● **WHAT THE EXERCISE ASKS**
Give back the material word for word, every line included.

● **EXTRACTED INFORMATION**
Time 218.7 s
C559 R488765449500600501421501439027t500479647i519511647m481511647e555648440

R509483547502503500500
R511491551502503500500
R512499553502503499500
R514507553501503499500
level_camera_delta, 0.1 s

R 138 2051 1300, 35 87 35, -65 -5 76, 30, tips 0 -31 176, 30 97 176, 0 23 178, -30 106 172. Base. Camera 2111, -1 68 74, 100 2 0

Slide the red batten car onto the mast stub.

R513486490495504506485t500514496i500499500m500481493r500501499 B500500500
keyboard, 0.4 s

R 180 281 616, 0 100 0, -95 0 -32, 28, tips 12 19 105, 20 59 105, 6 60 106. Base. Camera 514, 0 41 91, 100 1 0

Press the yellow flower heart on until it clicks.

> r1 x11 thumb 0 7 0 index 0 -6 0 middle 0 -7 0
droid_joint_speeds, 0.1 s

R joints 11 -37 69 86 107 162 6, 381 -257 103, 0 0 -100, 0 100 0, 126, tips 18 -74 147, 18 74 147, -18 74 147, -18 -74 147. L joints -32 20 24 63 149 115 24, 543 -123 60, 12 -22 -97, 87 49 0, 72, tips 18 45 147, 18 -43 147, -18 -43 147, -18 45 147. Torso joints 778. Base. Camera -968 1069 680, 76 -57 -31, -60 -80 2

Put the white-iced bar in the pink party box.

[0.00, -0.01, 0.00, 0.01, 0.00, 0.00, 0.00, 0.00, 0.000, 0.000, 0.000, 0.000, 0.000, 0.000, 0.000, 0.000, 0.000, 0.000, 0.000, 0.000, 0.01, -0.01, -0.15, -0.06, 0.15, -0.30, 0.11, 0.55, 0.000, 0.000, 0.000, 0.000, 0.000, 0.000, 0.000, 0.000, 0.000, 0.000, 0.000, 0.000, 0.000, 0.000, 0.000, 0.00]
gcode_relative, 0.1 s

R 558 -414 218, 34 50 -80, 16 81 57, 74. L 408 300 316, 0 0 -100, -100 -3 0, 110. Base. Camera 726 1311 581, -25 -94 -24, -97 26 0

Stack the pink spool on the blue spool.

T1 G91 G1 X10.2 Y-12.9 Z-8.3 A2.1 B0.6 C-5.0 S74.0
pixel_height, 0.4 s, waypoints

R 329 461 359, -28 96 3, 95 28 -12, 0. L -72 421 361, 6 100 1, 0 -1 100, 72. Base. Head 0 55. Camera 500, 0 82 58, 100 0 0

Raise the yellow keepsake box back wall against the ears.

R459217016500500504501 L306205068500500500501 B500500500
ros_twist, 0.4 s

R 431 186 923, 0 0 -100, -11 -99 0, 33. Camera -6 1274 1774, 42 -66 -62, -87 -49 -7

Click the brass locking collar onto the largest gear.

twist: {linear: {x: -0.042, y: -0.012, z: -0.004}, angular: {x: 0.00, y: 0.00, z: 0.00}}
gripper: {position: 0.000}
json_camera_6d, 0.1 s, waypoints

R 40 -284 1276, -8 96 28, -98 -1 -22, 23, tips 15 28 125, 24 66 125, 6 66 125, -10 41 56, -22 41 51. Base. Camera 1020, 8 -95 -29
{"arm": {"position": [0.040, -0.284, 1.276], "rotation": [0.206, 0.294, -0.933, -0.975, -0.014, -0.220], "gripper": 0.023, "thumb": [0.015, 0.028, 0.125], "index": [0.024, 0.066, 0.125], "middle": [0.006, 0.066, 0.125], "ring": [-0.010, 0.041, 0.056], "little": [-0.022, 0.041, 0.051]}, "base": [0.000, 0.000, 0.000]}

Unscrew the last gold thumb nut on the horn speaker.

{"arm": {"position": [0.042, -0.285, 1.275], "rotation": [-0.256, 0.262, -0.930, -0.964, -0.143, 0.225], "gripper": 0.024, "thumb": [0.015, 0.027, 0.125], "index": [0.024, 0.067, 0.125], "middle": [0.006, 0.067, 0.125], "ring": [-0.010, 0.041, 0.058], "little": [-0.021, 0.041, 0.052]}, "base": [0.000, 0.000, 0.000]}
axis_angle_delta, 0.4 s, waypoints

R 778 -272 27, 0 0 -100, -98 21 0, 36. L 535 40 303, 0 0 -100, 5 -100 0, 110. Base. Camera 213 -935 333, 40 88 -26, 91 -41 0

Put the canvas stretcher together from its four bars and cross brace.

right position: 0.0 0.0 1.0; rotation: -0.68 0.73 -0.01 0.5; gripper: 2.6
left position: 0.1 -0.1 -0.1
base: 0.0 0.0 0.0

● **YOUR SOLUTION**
Time 218.7 s
C559 R488765449500600501421501439027t500479647i519511647m481511647e555648440

R509483547502503500500
R511491551502503500500
R512499553502503499500
R514507553501503499500
level_camera_delta, 0.1 s

R 138 2051 1300, 35 87 35, -65 -5 76, 30, tips 0 -31 176, 30 97 176, 0 23 178, -30 106 172. Base. Camera 2111, -1 68 74, 100 2 0

Slide the red batten car onto the mast stub.

R513486490495504506485t500514496i500499500m500481493r500501499 B500500500
keyboard, 0.4 s

R 180 281 616, 0 100 0, -95 0 -32, 28, tips 12 19 105, 20 59 105, 6 60 106. Base. Camera 514, 0 41 91, 100 1 0

Press the yellow flower heart on until it clicks.

> r1 x11 thumb 0 7 0 index 0 -6 0 middle 0 -7 0
droid_joint_speeds, 0.1 s

R joints 11 -37 69 86 107 162 6, 381 -257 103, 0 0 -100, 0 100 0, 126, tips 18 -74 147, 18 74 147, -18 74 147, -18 -74 147. L joints -32 20 24 63 149 115 24, 543 -123 60, 12 -22 -97, 87 49 0, 72, tips 18 45 147, 18 -43 147, -18 -43 147, -18 45 147. Torso joints 778. Base. Camera -968 1069 680, 76 -57 -31, -60 -80 2

Put the white-iced bar in the pink party box.

[0.00, -0.01, 0.00, 0.01, 0.00, 0.00, 0.00, 0.00, 0.000, 0.000, 0.000, 0.000, 0.000, 0.000, 0.000, 0.000, 0.000, 0.000, 0.000, 0.000, 0.01, -0.01, -0.15, -0.06, 0.15, -0.30, 0.11, 0.55, 0.000, 0.000, 0.000, 0.000, 0.000, 0.000, 0.000, 0.000, 0.000, 0.000, 0.000, 0.000, 0.000, 0.000, 0.000, 0.00]
gcode_relative, 0.1 s

R 558 -414 218, 34 50 -80, 16 81 57, 74. L 408 300 316, 0 0 -100, -100 -3 0, 110. Base. Camera 726 1311 581, -25 -94 -24, -97 26 0

Stack the pink spool on the blue spool.

T1 G91 G1 X10.2 Y-12.9 Z-8.3 A2.1 B0.6 C-5.0 S74.0
pixel_height, 0.4 s, waypoints

R 329 461 359, -28 96 3, 95 28 -12, 0. L -72 421 361, 6 100 1, 0 -1 100, 72. Base. Head 0 55. Camera 500, 0 82 58, 100 0 0

Raise the yellow keepsake box back wall against the ears.

R459217016500500504501 L306205068500500500501 B500500500
ros_twist, 0.4 s

R 431 186 923, 0 0 -100, -11 -99 0, 33. Camera -6 1274 1774, 42 -66 -62, -87 -49 -7

Click the brass locking collar onto the largest gear.

twist: {linear: {x: -0.042, y: -0.012, z: -0.004}, angular: {x: 0.00, y: 0.00, z: 0.00}}
gripper: {position: 0.000}
json_camera_6d, 0.1 s, waypoints

R 40 -284 1276, -8 96 28, -98 -1 -22, 23, tips 15 28 125, 24 66 125, 6 66 125, -10 41 56, -22 41 51. Base. Camera 1020, 8 -95 -29
{"arm": {"position": [0.040, -0.284, 1.276], "rotation": [0.206, 0.294, -0.933, -0.975, -0.014, -0.220], "gripper": 0.023, "thumb": [0.015, 0.028, 0.125], "index": [0.024, 0.066, 0.125], "middle": [0.006, 0.066, 0.125], "ring": [-0.010, 0.041, 0.056], "little": [-0.022, 0.041, 0.051]}, "base": [0.000, 0.000, 0.000]}

Unscrew the last gold thumb nut on the horn speaker.

{"arm": {"position": [0.042, -0.285, 1.275], "rotation": [-0.256, 0.262, -0.930, -0.964, -0.143, 0.225], "gripper": 0.024, "thumb": [0.015, 0.027, 0.125], "index": [0.024, 0.067, 0.125], "middle": [0.006, 0.067, 0.125], "ring": [-0.010, 0.041, 0.058], "little": [-0.021, 0.041, 0.052]}, "base": [0.000, 0.000, 0.000]}
axis_angle_delta, 0.4 s, waypoints

R 778 -272 27, 0 0 -100, -98 21 0, 36. L 535 40 303, 0 0 -100, 5 -100 0, 110. Base. Camera 213 -935 333, 40 88 -26, 91 -41 0

Put the canvas stretcher together from its four bars and cross brace.

right position: 0.0 0.0 1.0; rotation: -0.68 0.73 -0.01 0.5; gripper: 2.6
left position: 0.1 -0.1 -0.1
base: 0.0 0.0 0.0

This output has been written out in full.